Computations: The current computing environment is exemplified by isolated research groups using in-house software. The move to new, more fruitful collaborations marked by shared resources will take advantage of the emerging web-based object technology to create an environment where computing platforms, software, data and researchers will easily communicate. Early in the collaboration, agreement will be reached on a standard computational framework, consisting of a web-server object broker system and web-browser-based development environment, together with data-flow and visualization tools. Components of the framework will be acquired by the collaborating institutions. Because this is a rapidly evolving field, we defer the choice of tools to the initial phase of the work, and expect it to evolve as the collaboration proceeds. Promising technologies are described in "Building Distributed Systems for the Pragmatic Object Web" (see www.npac.syr.edu/users/shrideep/book), and prototypes have been studied at JPL and NPAC.

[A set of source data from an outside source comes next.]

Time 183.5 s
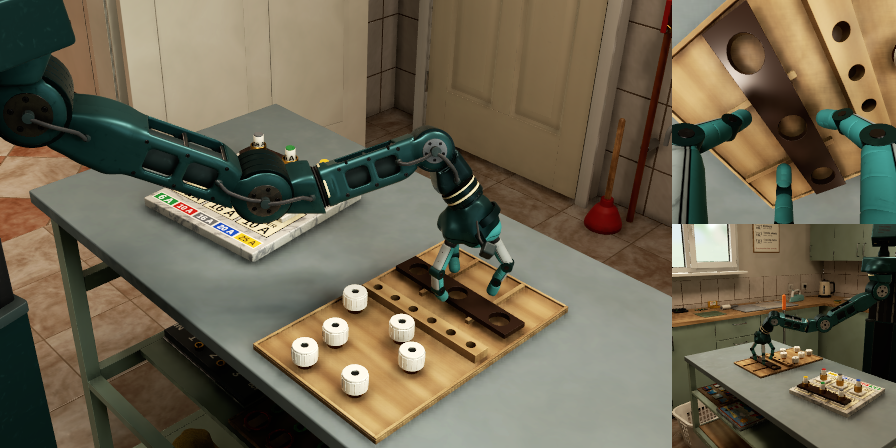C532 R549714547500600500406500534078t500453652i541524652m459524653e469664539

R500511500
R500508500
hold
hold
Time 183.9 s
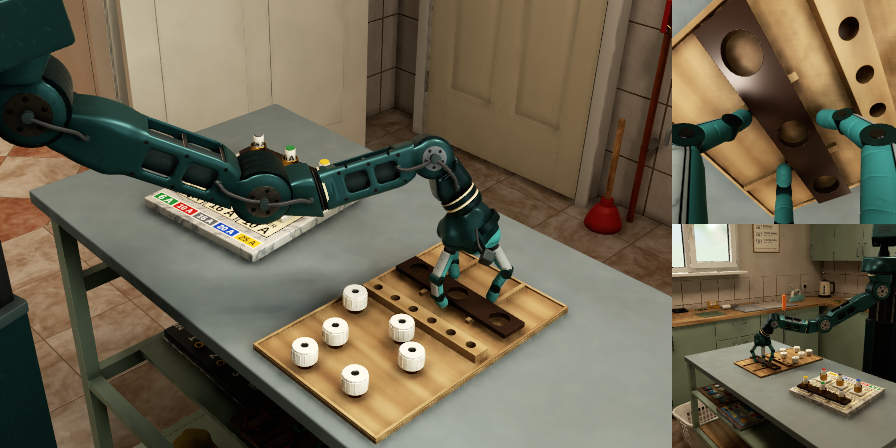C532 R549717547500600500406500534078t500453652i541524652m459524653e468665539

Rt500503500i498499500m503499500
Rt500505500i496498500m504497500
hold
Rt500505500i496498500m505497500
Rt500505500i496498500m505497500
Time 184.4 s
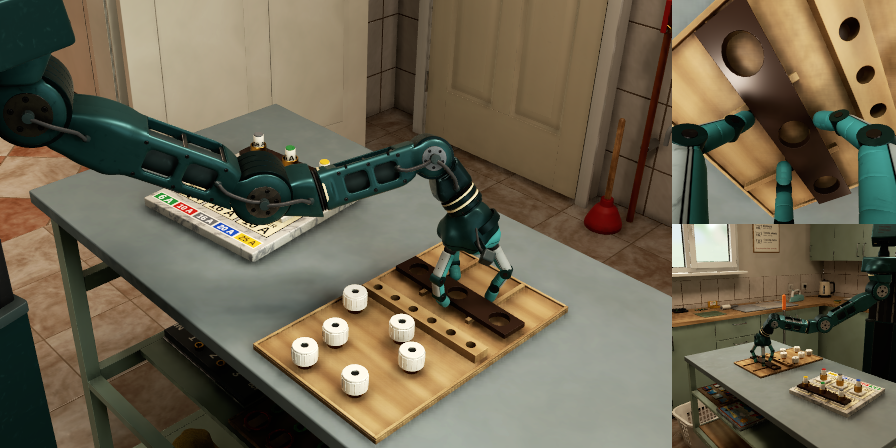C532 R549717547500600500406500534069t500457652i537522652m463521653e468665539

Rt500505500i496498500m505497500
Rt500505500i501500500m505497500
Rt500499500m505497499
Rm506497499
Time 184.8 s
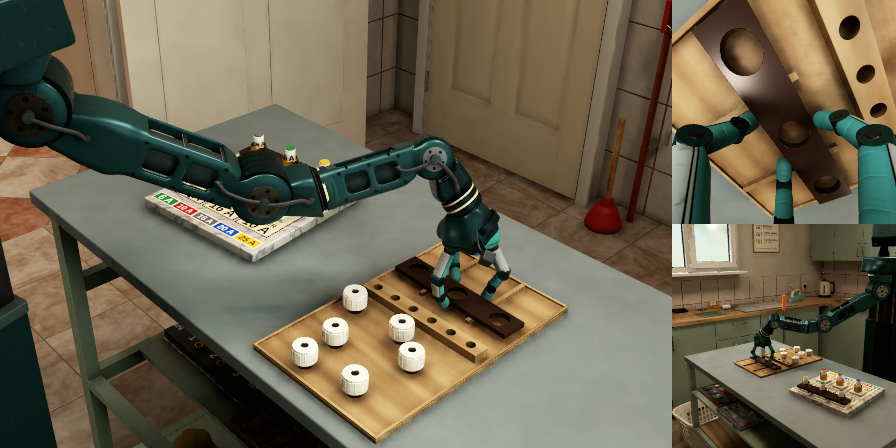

Data Assimilation and Model Validation: GEM will build and test modules that will allow comparison to observational data. First, models will be tested for self-consistency. Then data assimilation capabilities will be added so that the models can be calibrated and initialized using real data. Data assimilation techniques have been developed by the climate and ocean modeling community that start with a given model code from which the "adjoint model" is calculated. The adjoint can be run backward in time, beginning with current data, to predict the initial and boundary conditions that led to the current conditions. This computational procedure allows a subset of model variables to be adjusted so that initial conditions, historical observations, and current data can be optimally matched. Field observations of interest include GPS, InSAR, seismicity, and paleoseismic data all of which are readily available in computerized databases.

Multidisciplinary Aspects, HPC/NCC and Relation to KDI: The proposed Pilot Project in the GEM New Computational Challenge involves further development and use of a variety of technologies from other fields. These technologies, which have never been contemplated for use in earthquake-related problems include:

Fast Multipole Methods that have been used extensively in gravitational N-body problems and computational fluid mechanics.

Karhunen-Loeve Expansions and other pattern recognition, feature extraction, mode shaping and "data mining" techniques that have been developed for the study of electronic systems, weather forecasting and oceanographic analysis.

Data Assimilation Methodologies that have been developed to perform "model steering" feedback in ocean and climate simulations.

Analysis Techniques from theoretical analysis of random field systems for use in understanding the impacts of random properties, un-modeled sub-grid scale physics, and space and time coarse graining.

Computational, Web-Based, Multi-user Interactive Software that will use modern web-based technologies allowing large groups of scientists to interact meaningfully on difficult computational problems.

Current evidence suggests that forecasting earthquakes of magnitude ~6 and greater will depend upon understanding the space-time patterns displayed by smaller events; i.e., the magnitude 3's, 4's and 5's. With at least 40,000 km2 of fault area in southern California, as many as 108 grid sites will be needed to accommodate events down to magnitude 3. Extrapolations based upon existing calculations indicate that using time steps of ~100 sec implies that ~108 time steps will be required to simulate several earthquake cycles. Using current computational technology, run-time estimates of several months for this problem can be documented.

It should be emphasized that the technologies described above for the Pilot Project involve considerations of both scale and structure, as well as successfully addressing issues related to the interplay between computations and data. Development of a working forecast technology demands that human interaction with the computational simulation must be real-time. Thus, the space and time scales of this complex system, together with the novel multidisciplinary and human interaction aspects, clearly place GEM into the category of KDI/NCC problems.